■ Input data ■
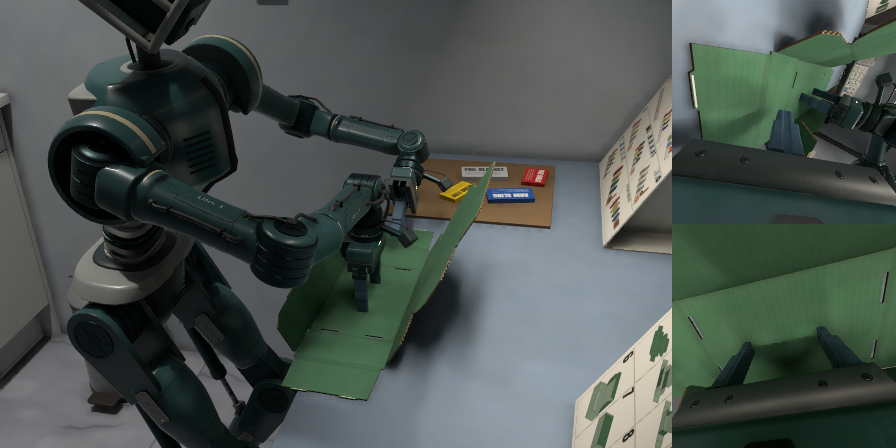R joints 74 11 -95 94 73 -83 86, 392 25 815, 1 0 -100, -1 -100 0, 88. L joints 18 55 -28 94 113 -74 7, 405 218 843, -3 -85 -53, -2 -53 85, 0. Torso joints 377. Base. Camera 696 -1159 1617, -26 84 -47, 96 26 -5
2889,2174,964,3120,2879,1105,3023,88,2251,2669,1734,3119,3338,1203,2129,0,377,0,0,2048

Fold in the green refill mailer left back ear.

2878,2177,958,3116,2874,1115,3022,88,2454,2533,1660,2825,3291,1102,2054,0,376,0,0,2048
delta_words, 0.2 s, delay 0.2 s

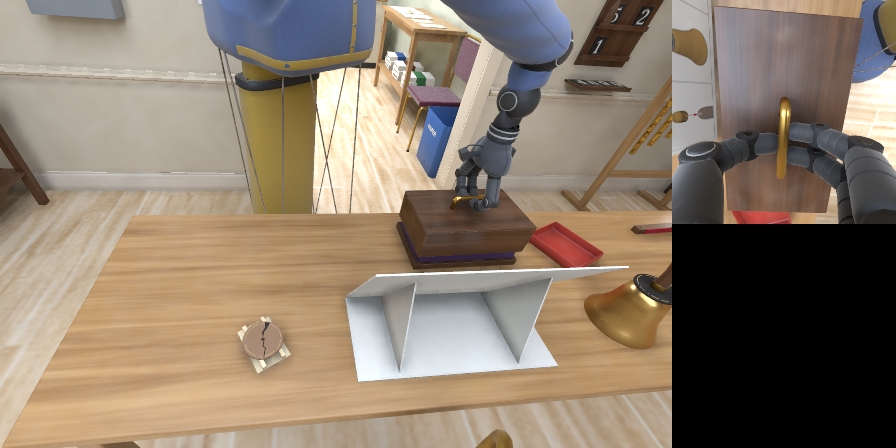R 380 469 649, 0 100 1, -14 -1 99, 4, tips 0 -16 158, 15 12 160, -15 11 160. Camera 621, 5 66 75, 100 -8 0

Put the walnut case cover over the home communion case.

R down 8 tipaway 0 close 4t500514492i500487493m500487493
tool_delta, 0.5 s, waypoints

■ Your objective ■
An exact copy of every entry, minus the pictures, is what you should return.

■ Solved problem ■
R joints 74 11 -95 94 73 -83 86, 392 25 815, 1 0 -100, -1 -100 0, 88. L joints 18 55 -28 94 113 -74 7, 405 218 843, -3 -85 -53, -2 -53 85, 0. Torso joints 377. Base. Camera 696 -1159 1617, -26 84 -47, 96 26 -5
2889,2174,964,3120,2879,1105,3023,88,2251,2669,1734,3119,3338,1203,2129,0,377,0,0,2048

Fold in the green refill mailer left back ear.

2878,2177,958,3116,2874,1115,3022,88,2454,2533,1660,2825,3291,1102,2054,0,376,0,0,2048
delta_words, 0.2 s, delay 0.2 s

R 380 469 649, 0 100 1, -14 -1 99, 4, tips 0 -16 158, 15 12 160, -15 11 160. Camera 621, 5 66 75, 100 -8 0

Put the walnut case cover over the home communion case.

R down 8 tipaway 0 close 4t500514492i500487493m500487493
tool_delta, 0.5 s, waypoints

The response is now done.